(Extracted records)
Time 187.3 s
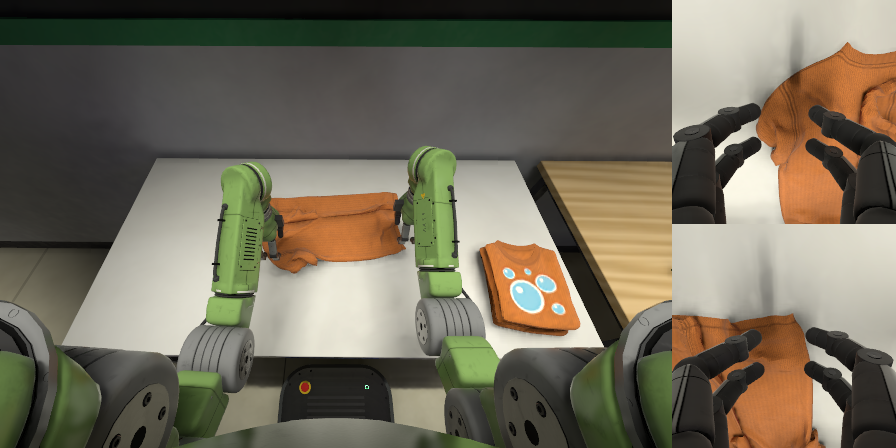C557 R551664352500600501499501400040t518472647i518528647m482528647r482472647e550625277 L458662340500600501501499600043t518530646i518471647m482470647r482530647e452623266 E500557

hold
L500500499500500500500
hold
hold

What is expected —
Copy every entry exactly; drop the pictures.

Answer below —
Time 187.3 s
C557 R551664352500600501499501400040t518472647i518528647m482528647r482472647e550625277 L458662340500600501501499600043t518530646i518471647m482470647r482530647e452623266 E500557

hold
L500500499500500500500
hold
hold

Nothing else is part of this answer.